Invesco Targets Tokenized Stablecoin Reserve Market in New Push Into Digital Assets

tokenized stablecoin reserve market
Table of Contents

TL;DR:

  • Regulatory filing: Invesco filed an amendment with the U.S. Securities and Exchange Commission (SEC) to register the Invesco Stablecoin Reserves Onchain Fund under its existing Short-Term Investments Trust structure.
  • Backing assets: The investment strategy will focus exclusively on high-quality, short-term instruments, such as U.S. Treasury bonds, repurchase agreements (repos), and cash equivalents.
  • Blockchain infrastructure: Tech firm Superstate will act as a secondary transfer agent, facilitating the tokenization of the fund’s shares within public blockchains that have not yet been officially specified.

Asset manager Invesco is looking to formally enter the tokenized stablecoin reserve market by launching a new money market fund (MMF) tailored to current federal regulations.

Invesco and Superstate Drive an Institutional Daily Liquidity Vehicle

tokenized stablecoin reserve market

The registration statement, formally filed on June 24, 2026, details that this financial vehicle will operate under Rule 2a-7 as a traditional government money market fund, seeking to maintain a stable net asset value (NAV) of $1 per share. At the close of its financial report on May 31, 2026, Invesco managed a total of $2.45 trillion in assets globally.

The terms of the legal document sent to the SEC indicate that this financial product is specifically designed for stablecoin issuers to safeguard their collateral in a regulated environment, generating yields while retaining immediate liquidity for their daily operations.

The technical alliance between both firms does not represent their first approach in the digital sector. Corporate records from March indicate that Invesco took over the daily portfolio management of Superstate’s tokenized Treasury bond fund, which managed nearly $700 million. That product was renamed Invesco Short Duration US Government Securities Fund, maintaining its ticker USTB and the tokenization infrastructure provided by Superstate.

For this new stablecoin-focused fund, onchain registry operations will be carried out on public networks; the official document details the inherent risks of the Ethereum network, omitting direct mentions of other smart contract ecosystems like Solana.

The Impact of the GENIUS Act on Wall Street

The structuring of this fund responds directly to the enactment of the U.S. Guidance and Establishment of National Innovation for Stablecoins Act (GENIUS Act), passed by Congress last summer in 2025. The guidelines stipulated in the law established the definitive federal framework clarifying what type of liquid assets are eligible to back digital currencies pegged to the dollar.

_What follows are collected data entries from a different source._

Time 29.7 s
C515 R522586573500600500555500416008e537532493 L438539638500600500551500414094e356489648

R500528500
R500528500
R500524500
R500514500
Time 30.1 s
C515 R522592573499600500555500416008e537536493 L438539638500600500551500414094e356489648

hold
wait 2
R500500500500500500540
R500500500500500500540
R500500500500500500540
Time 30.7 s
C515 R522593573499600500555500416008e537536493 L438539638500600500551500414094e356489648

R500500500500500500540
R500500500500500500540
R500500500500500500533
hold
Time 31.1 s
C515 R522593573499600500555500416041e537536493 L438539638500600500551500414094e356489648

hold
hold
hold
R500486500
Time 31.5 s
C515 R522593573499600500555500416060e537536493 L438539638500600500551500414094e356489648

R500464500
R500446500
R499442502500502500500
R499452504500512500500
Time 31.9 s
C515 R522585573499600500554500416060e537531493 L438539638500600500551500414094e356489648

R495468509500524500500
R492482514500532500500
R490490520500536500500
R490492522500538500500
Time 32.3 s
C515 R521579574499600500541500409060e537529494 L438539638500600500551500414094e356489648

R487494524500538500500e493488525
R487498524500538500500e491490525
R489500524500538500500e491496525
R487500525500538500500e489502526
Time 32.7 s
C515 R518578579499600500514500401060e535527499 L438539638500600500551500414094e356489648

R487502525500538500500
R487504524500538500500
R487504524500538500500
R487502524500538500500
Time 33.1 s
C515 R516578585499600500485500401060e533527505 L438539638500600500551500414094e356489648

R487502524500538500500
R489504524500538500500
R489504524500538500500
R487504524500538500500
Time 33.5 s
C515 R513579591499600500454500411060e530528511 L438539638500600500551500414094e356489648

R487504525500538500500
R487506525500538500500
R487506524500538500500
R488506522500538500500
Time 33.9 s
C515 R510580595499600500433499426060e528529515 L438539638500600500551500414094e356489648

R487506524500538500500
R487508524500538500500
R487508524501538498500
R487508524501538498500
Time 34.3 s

According to State Street’s institutional report, global projections estimate that the total stablecoin issuance market could expand to a range of between 1.9 and 4 trillion dollars by the year 2030, drawing the interest of institutional cash managers.

Invesco’s strategic move aligns with a widespread trend among Wall Street banking giants seeking to capture market share in this digital infrastructure sector. Last week, State Street launched its money market fund named SSCXX, which complies with the GENIUS Act and is aimed at stablecoin issuers.

Archival data confirms that these initiatives follow the path opened by massive firms like BlackRock, Morgan Stanley, BNY, JPMorgan, and Goldman Sachs. However, pioneering products like BlackRock’s BUIDL or Franklin Templeton’s BENJI originally focused on general liquidity, unlike the new MMFs that configure their asset baskets exclusively for digital payment issuers.

The new Invesco instrument is projected to officially go into effect approximately 60 days after its filing date with financial authorities, establishing a key milestone for its commercial deployment by the end of August 2026.